HELSINKI — China’s Tianzhou-2 cargo spacecraft docked with the Tianhe space station module in low Earth orbit Saturday, eight hours after launch from Wenchang spaceport.
The uncrewed Tianzhou-2 spacecraft completed automated rendezvous and docking maneuvers with Tianhe at 5:01 p.m. Eastern May 29.
Tianzhou-2 is tasked with delivering propellant and supplies ahead of a first crewed mission to Tianhe in June.
Earlier on Saturday a Long March 7 medium-lift rocket lifted off from the coastal Wenchang spaceport at 8:55 a.m. Eastern. The roughly 13-metric-ton Tianzhou-2 cargo spacecraft entered its intended orbit and deployed its solar arrays at 9:17 a.m., the China Aerospace Science and Technology Corp. (CASC) confirmed within an hour of liftoff.
Tianhe, the first module for China’s space station, launched late April 28 and passed on-orbit testing May 18, according to the China Manned Space Engineering Office (CMSEO).
Tianzhou-2 matched its 343 by 371-kilometer orbit for rendezvous. Now docked, Tianzhou-2 will conduct an automatic transfer of 1.95 tons of propellant to the 22.5-ton Tianhe module.
It will remain docked to the station module to support the upcoming crewed Shenzhou-12 mission in June. Tianzhou-2 holds 4.69 tons of cargo in a pressurized segment, including food for the Shenzhou-12 crew for three months.
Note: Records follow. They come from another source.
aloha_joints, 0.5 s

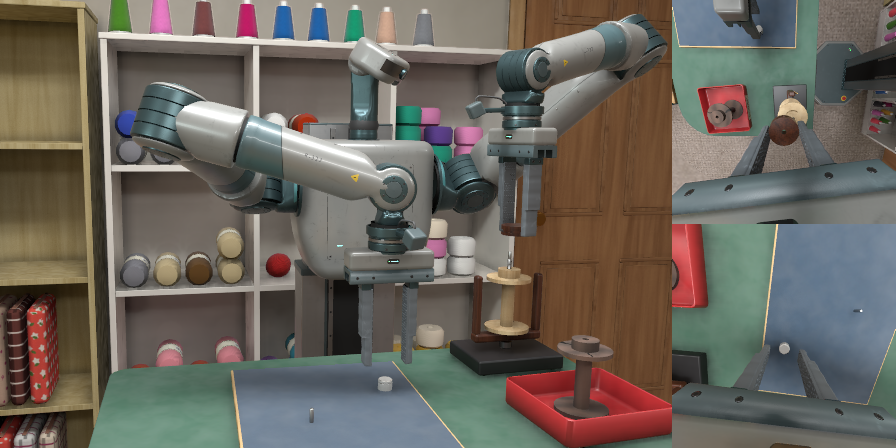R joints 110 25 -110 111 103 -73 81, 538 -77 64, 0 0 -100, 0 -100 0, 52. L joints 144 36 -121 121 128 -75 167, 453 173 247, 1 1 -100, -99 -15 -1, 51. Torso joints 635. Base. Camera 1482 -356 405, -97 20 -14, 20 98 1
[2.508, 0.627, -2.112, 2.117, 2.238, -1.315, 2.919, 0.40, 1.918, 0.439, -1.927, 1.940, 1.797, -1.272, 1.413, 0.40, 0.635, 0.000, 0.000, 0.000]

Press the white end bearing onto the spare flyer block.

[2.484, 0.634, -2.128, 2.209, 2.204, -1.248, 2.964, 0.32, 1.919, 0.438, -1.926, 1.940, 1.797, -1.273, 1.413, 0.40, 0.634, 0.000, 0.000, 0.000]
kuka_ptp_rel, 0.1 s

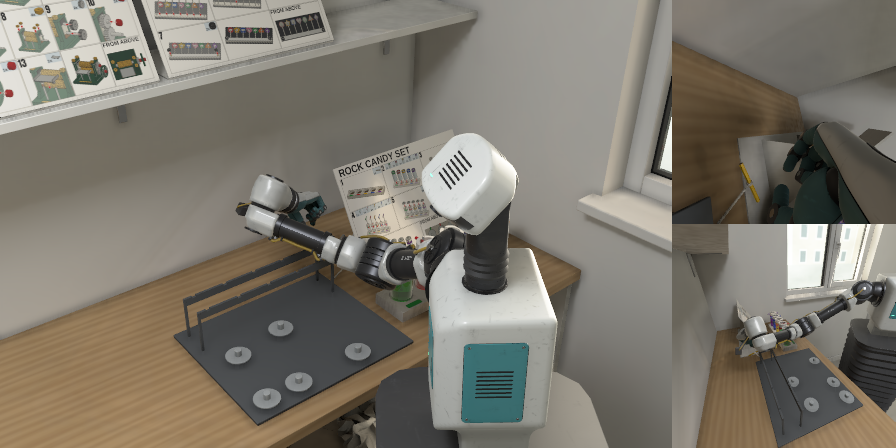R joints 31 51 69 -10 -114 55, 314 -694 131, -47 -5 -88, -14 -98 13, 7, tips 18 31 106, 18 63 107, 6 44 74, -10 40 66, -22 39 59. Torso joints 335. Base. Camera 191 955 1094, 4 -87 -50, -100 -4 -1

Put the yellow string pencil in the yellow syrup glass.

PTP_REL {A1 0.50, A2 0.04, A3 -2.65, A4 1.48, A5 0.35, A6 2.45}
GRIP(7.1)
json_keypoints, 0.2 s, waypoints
It also carries extravehicular activity space suits and other supplies.
The 16.6-meter-long, 4.2-meter-diameter Tianhe (“harmony of the heavens”) will provide regenerative life support and the main living quarters for astronauts as well as propulsion to maintain orbital altitude.
200 metres. pic.twitter.com/KmGgnawBFO
— Andrew Jones (@AJ_FI) May 29, 2021
Tianzhou-2 was first expected to launch May 19 but the mission was delayed due to “technical reasons,” according to CMSEO. It is unknown how the delayed Tianzhou-2 docking will impact the Shenzhou-12 mission expected around June 10.
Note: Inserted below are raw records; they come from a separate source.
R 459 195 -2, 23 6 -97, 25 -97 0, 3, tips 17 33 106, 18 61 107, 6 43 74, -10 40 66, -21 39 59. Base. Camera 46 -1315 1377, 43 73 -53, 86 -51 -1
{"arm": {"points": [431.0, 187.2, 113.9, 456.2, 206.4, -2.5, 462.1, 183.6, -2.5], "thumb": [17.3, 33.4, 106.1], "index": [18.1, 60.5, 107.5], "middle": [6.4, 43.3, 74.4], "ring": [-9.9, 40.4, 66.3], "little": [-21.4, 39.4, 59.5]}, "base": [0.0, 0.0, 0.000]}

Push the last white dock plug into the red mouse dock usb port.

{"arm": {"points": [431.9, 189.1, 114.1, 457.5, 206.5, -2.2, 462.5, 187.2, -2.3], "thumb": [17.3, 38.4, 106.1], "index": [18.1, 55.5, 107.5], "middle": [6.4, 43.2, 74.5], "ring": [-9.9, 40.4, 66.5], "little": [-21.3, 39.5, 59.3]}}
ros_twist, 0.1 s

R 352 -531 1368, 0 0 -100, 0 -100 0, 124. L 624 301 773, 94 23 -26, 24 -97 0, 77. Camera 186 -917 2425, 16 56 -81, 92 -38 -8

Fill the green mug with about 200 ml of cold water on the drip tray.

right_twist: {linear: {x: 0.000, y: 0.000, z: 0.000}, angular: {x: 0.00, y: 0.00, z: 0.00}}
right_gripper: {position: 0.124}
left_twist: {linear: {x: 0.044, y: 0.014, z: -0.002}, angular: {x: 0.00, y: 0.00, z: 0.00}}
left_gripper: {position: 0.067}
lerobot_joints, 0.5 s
Tianzhou-2 is the second launch of 11 missions planned for the construction phase of the three-module Chinese space station across 2021 and 2022.
Experiment modules named Wentian and Mengtian are expected to launch in 2022. The pair will host a plethora of experiments in areas including astronomy, space medicine, space life science, biotechnology, microgravity fluid physics, microgravity combustion and space technologies.
The Chinese space station is expected to operate in orbit for at least ten years. It will be joined in orbit by the Xuntian optical module, a co-orbiting Hubble-class space telescope. The space telescope will have a 2-meter-aperture comparable to Hubble but feature a field of view 300 times greater, allowing 40 percent of the sky to be surveyed across a decade.